Pagina:HeimansEli1906WandelenEnWaarnemen.djvu/106

Uit Wikisource
Deze pagina is gevalideerd

106

De onvermoeide zanger in de vogelkers slaat nog lustig door, even blikkert een lichtend roode vlek door het groene loof en een groot zwart glinsterend oogje ziet in 't oog van een mensch, die door de takken tuurt. Dan trilt een blad, een vlerkje fladdert zacht, en... een diep tjo-tjo van menschelijk malsche klanken stijgt twintig passen verder uit de struiken; op een tonenval, als droppels, die in snelle maat van boven neer op stille vijvervlakte tokken, doet ons het zien vergeten en dringt door de ooren in de ziel.
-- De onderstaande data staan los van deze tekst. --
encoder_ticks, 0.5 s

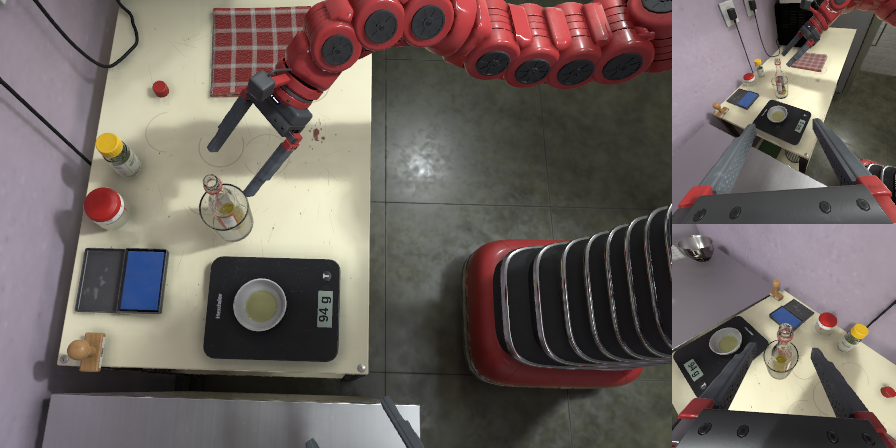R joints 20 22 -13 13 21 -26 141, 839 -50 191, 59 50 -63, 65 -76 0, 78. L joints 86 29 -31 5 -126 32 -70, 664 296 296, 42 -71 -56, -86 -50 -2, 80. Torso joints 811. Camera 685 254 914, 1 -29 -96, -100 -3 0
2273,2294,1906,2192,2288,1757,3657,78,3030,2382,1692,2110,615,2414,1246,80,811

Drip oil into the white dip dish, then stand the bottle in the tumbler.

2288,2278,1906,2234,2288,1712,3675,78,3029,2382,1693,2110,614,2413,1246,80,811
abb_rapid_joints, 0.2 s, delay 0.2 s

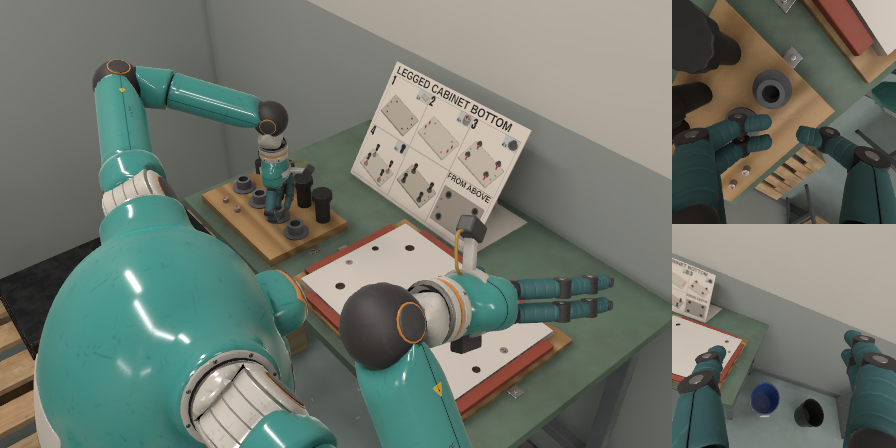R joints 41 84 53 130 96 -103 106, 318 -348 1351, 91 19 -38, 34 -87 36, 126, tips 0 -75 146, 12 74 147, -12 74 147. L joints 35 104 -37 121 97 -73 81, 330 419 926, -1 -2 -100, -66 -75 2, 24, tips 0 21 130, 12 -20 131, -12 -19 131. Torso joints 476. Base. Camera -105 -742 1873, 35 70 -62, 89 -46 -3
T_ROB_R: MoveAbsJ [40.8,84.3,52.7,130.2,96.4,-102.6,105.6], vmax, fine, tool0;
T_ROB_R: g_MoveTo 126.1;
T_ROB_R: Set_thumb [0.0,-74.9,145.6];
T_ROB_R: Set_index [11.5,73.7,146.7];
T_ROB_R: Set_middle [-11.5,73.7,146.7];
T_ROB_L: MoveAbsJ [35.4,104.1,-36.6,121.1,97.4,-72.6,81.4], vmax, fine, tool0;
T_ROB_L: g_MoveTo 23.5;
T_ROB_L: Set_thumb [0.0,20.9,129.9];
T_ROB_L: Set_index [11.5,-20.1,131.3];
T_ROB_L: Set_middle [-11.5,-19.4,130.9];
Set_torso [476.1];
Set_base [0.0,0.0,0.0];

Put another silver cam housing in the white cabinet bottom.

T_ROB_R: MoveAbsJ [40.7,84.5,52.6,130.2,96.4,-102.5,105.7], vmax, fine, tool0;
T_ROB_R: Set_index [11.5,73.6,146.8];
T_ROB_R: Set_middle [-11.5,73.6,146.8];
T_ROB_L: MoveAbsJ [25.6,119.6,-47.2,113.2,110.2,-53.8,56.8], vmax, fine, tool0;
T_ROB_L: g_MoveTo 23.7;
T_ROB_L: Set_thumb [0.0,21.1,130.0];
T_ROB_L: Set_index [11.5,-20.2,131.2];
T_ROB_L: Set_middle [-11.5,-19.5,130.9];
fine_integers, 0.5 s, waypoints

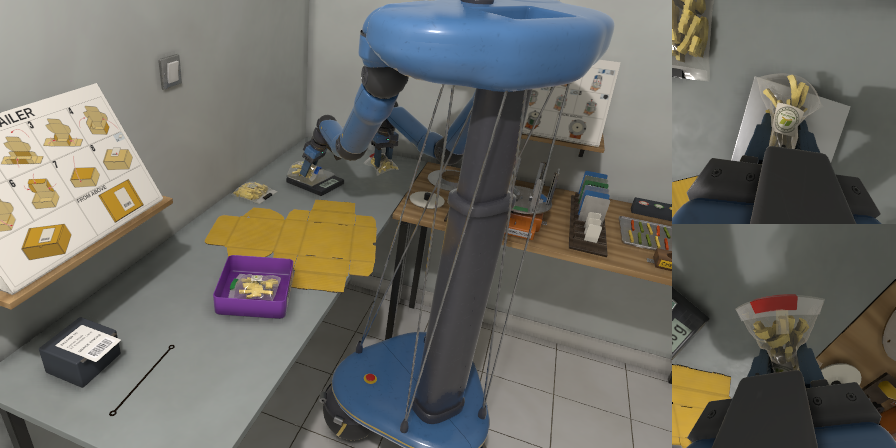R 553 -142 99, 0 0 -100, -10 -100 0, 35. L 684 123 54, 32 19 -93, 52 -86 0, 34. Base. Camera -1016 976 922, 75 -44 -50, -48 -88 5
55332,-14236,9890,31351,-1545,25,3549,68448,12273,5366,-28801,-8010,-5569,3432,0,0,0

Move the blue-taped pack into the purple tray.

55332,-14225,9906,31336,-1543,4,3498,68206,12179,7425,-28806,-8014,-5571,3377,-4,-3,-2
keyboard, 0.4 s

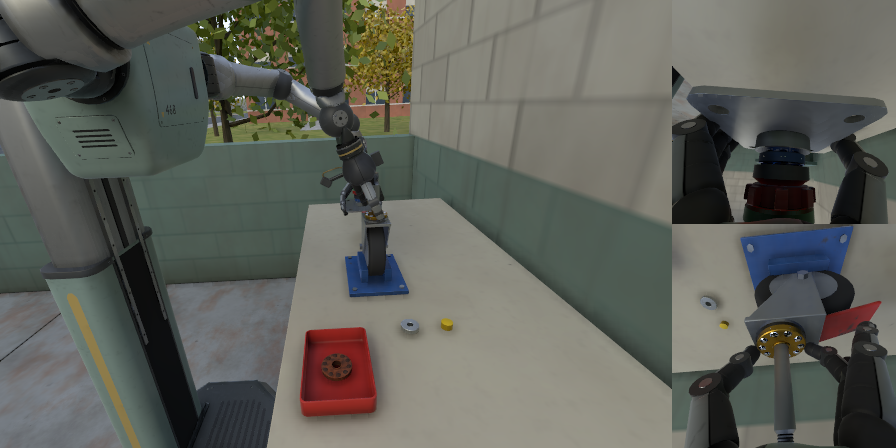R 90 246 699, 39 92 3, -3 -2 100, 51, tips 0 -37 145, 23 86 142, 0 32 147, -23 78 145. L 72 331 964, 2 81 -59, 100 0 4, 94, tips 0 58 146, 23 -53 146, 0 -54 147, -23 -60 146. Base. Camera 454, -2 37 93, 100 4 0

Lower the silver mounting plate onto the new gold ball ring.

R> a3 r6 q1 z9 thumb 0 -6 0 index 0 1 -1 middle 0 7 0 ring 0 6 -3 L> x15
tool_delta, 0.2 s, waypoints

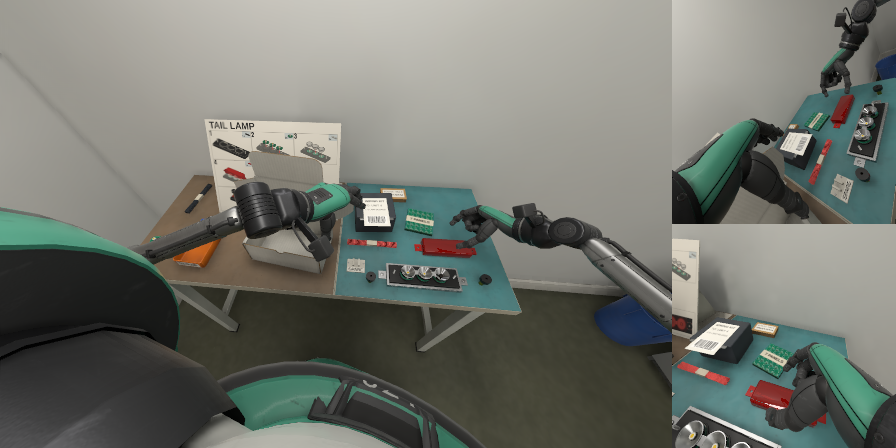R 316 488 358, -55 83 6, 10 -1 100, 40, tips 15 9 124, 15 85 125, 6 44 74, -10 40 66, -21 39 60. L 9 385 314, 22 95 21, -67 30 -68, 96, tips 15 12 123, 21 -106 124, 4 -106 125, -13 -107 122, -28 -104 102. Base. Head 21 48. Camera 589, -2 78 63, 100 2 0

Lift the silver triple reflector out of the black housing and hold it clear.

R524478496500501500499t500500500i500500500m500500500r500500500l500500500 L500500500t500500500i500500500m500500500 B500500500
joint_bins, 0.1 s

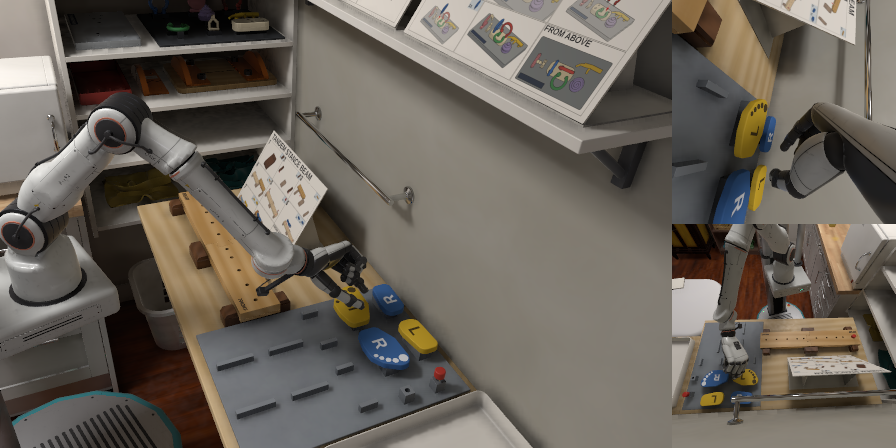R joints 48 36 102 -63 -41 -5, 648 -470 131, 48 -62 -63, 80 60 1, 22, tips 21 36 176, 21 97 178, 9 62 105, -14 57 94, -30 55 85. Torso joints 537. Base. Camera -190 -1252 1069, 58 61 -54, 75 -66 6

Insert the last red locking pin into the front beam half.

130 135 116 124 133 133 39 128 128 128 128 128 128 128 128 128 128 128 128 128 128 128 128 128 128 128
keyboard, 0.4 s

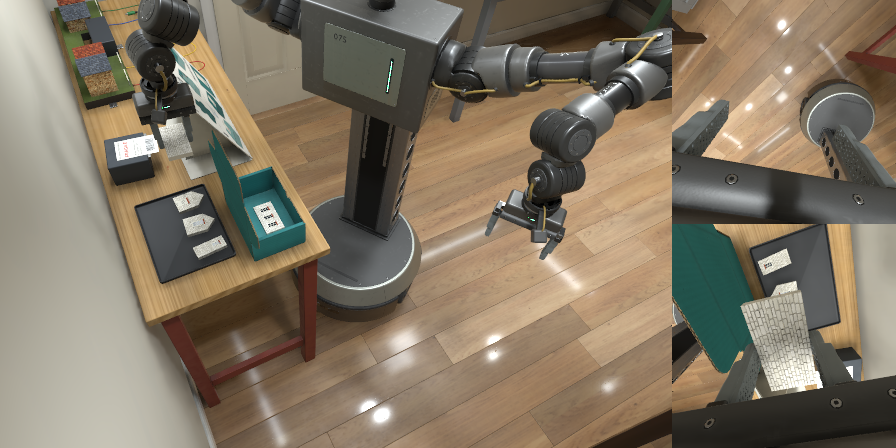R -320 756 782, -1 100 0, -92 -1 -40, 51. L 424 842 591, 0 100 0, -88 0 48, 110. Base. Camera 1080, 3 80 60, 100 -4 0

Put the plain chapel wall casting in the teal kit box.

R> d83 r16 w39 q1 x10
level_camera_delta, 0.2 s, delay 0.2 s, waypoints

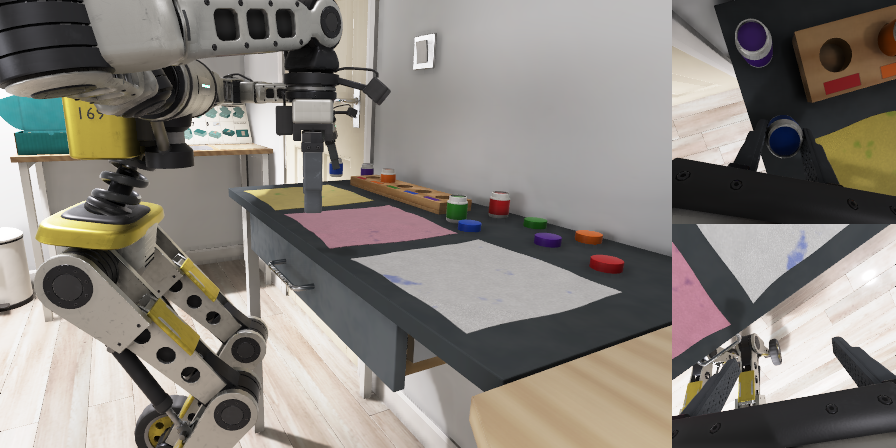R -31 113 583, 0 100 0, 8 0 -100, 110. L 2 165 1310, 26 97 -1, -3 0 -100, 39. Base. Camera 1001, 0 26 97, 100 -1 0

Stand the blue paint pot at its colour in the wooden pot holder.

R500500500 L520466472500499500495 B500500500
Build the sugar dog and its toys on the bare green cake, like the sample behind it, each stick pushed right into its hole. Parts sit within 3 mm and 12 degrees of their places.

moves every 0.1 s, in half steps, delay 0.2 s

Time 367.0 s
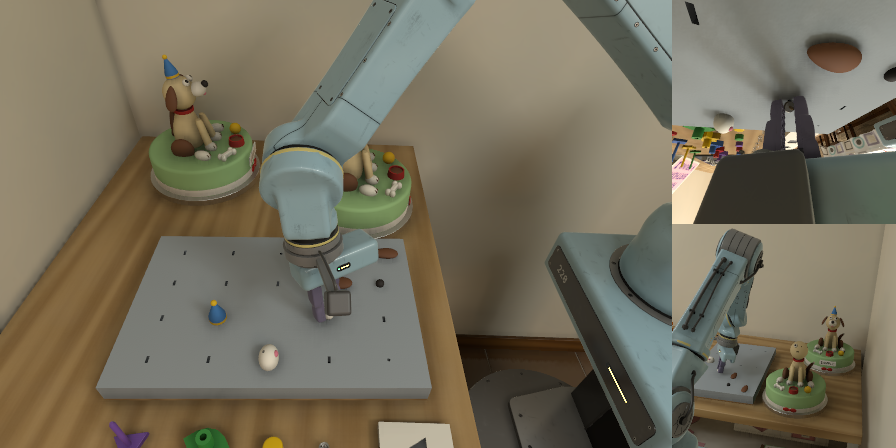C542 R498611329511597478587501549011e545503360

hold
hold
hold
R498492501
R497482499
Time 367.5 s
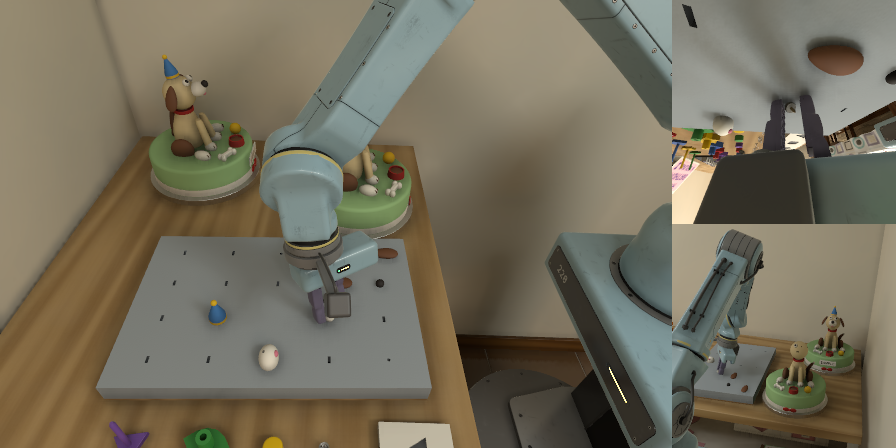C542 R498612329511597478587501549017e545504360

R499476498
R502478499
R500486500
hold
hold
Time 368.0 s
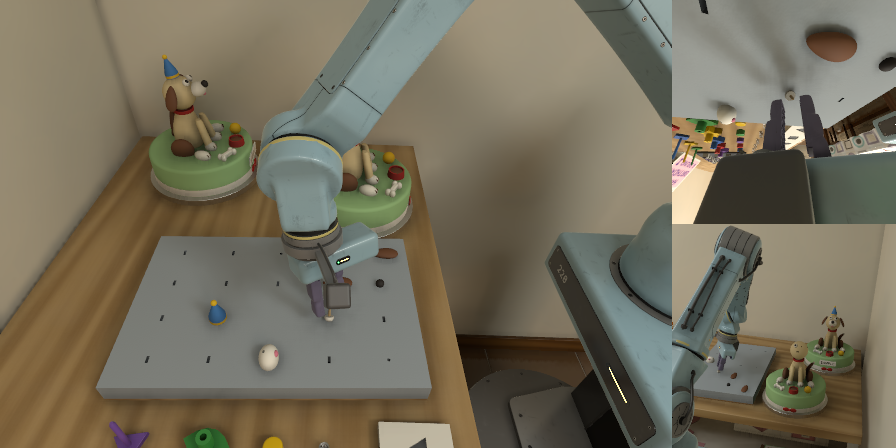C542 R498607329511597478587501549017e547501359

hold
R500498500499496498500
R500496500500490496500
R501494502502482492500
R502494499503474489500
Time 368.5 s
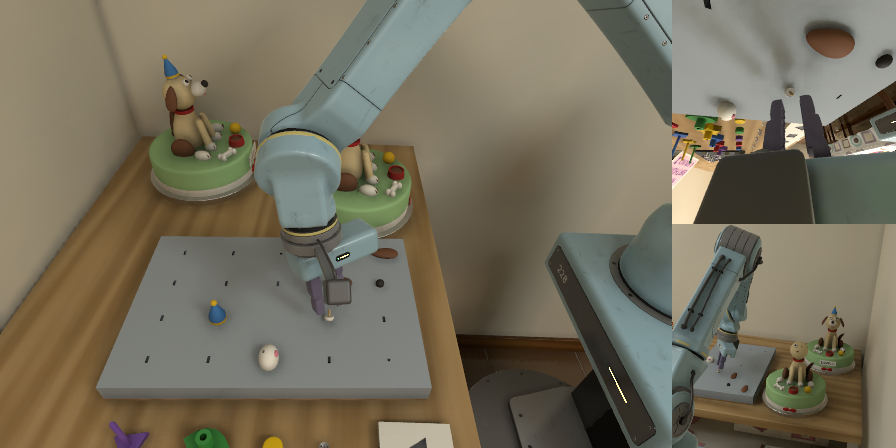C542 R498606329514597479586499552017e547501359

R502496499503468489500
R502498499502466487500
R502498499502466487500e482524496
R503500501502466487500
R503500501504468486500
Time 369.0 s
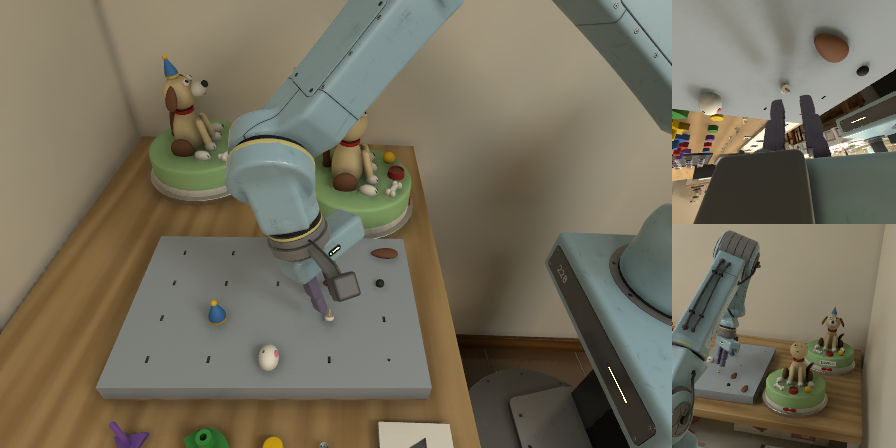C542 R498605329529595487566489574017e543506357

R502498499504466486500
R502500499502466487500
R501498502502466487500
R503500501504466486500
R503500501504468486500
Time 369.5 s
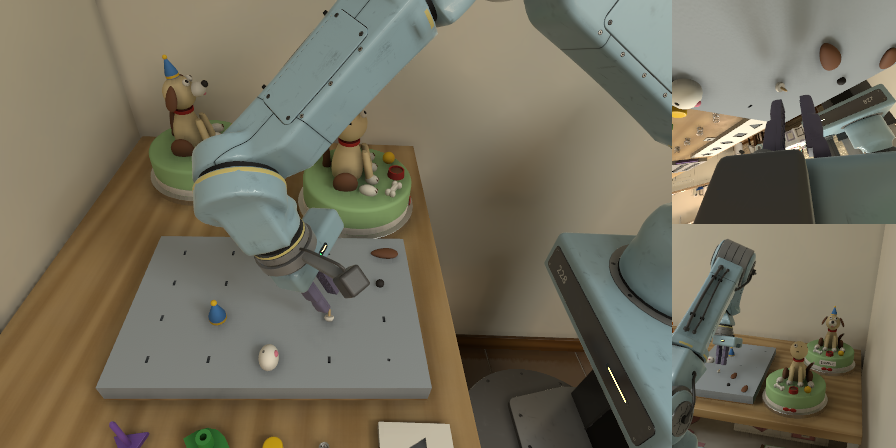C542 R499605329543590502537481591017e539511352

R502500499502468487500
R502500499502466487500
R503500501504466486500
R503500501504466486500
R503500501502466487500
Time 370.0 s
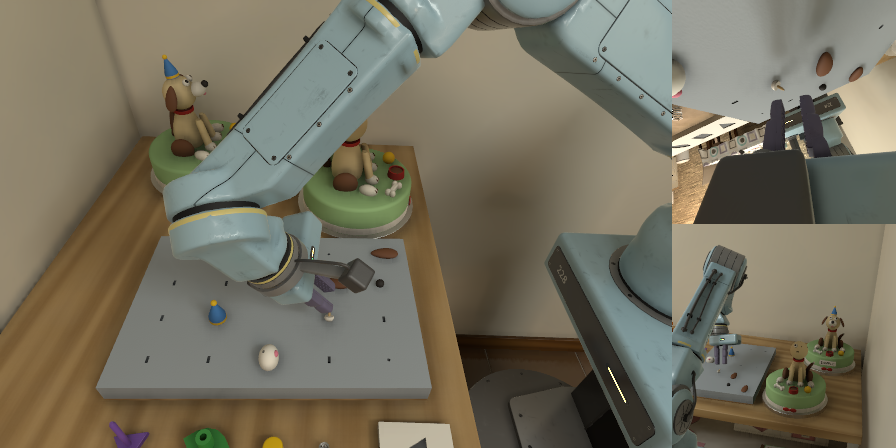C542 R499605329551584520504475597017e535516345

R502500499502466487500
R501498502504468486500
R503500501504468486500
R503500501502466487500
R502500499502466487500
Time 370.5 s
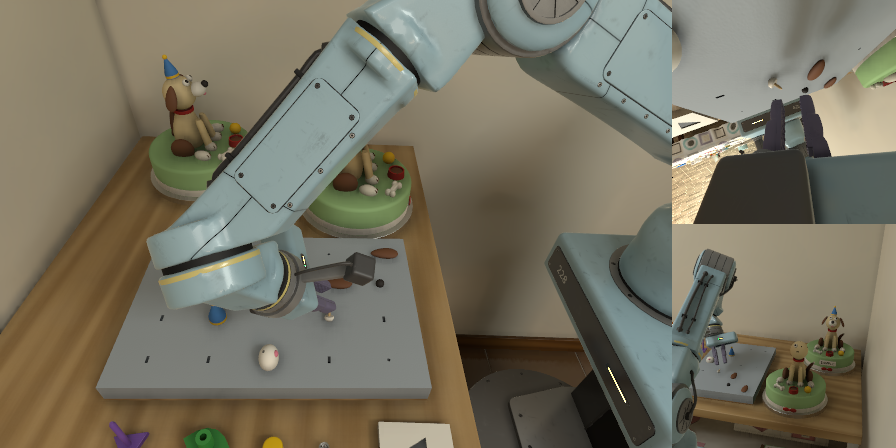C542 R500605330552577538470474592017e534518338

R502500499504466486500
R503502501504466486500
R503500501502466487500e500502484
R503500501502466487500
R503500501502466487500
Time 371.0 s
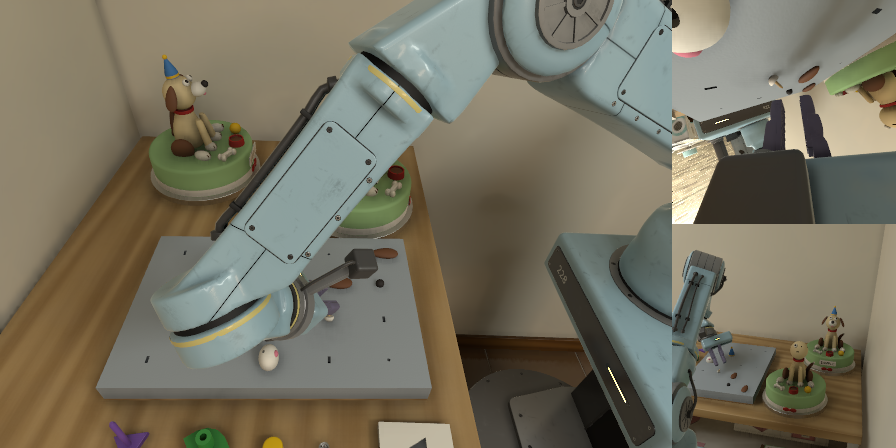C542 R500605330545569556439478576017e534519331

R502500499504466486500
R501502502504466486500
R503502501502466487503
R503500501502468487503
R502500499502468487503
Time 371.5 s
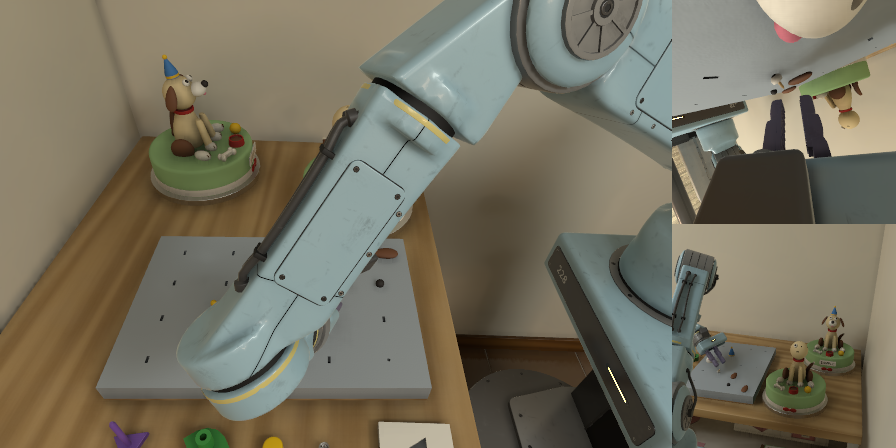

Als 't avond wordt, als roodborst, merel, lijster eindelijk zwijgen, als alle tinten samenvloeien in een waas van groenig licht, de stilte zachtjes zinkt op bloem en blad, dan stijgt nog uit de lage heesters datzelfde heerlijk tonenspel omhoog; dan davert de nachtegaalstriller door de slapende bladeren, dan rimpelen zware altfluittonen den avondnevel, en de enkele wandelaar uit de stad, die zoo lang buiten bleef, hoort straks bij de dankbare stilte in zijn ziel, midden in 't stadsrumoer, nog den machtigen meesterslag van den goddelijken zanger.